= Babacar Khane =

Senegalese yogi

Babacar Khane (born January 2, 1935), also known as Yogi Khane, Yogi Babacar Khane and Maître Khane, is a practitioner of yoga, author, and mystical poet. His work has focused on the diffusion of yoga in Europe and its introduction into medical treatments. He founded the International Yoga Institute and an international yoga teacher training school, active now in Africa, America, Asia and Europe. He introduced a new way of teaching yoga based on Indian Hatha yoga asanas, Egyptian postures and Chinese exercises attributed by the Shaolin monks to Bodhidharma. He is one proponent of "Egyptian yoga", a branch of yoga based on the observation of the ancient-Egyptian art.

== Biography ==
Khane was born in Dakar, into a Sufi family. He learned yoga at an early age and became a disciple of Paramahansa Yogananda. He founded the first center of the International Yoga Institute (or Institut International de Yoga) in Dakar, in 1960. In 1964, he was invited by Philippe Baumgartner, a French gerontologist and author of several books (among them, L'Homme et son Âge, Julliard, Paris, 1959; and 101 Conseils pour retrouver et développer la mémoire, Hachette, Paris, 1976, ISBN 2-01-002324-2) to take part with him in several international medical conferences in order to explain and show how yoga might be helpful against the ageing process. In 1965, Baumgartner asked him to collaborate with him in the treatment of his rheumatic patients in Aix-les-Bains. Both organised later an annual course of treatment in Gorée. This collaboration lasted until the death of Baumgartner in 1980 and was very important for the genesis of the therapeutic and preventive yoga method created by Khane. Baumgartner introduced Khane in several important European yoga schools and federations who invited him soon to give often seminars and hatha-yoga demonstrations. In 1972, he opened his first yoga teacher training school in Switzerland. In 1974, he became a member of the pedagogic committee of the Fédération Française de Yoga (called now the FNEY). In 1978, he decided to leave this Federation and devote himself entirely to the development of the International Yoga Institute in Europe, Africa and America. His yoga school now has branches in many countries throughout the world.

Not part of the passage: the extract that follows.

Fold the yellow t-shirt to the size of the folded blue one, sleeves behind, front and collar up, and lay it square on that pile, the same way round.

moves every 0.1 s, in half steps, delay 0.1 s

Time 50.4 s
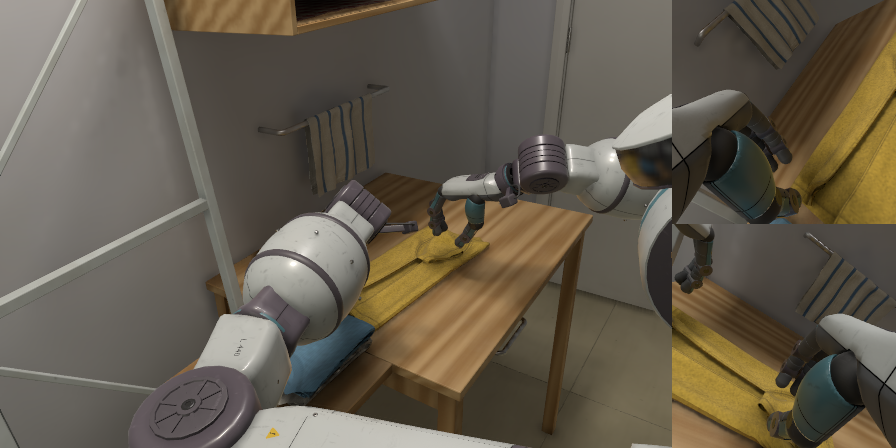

==Khane's teaching method==
When he began to introduce yoga in the treatment of Baumgartner's old and rheumatic patients, Khane had to adapt his teaching to the limited abilities of this new audience. For pedagogic reasons, he decided to introduce into his hatha-yoga lessons some Chinese exercises based on the inner style (Nei Shia) of the kung-fu method attributed to the Indian Buddhist monk Bodhidharma. He used in addition some postures depicted in the temples of ancient Egypt, which he calls "Egyptian yoga".

== Khane and Egyptian yoga ==

An Egyptian attitude, Dendera Temple.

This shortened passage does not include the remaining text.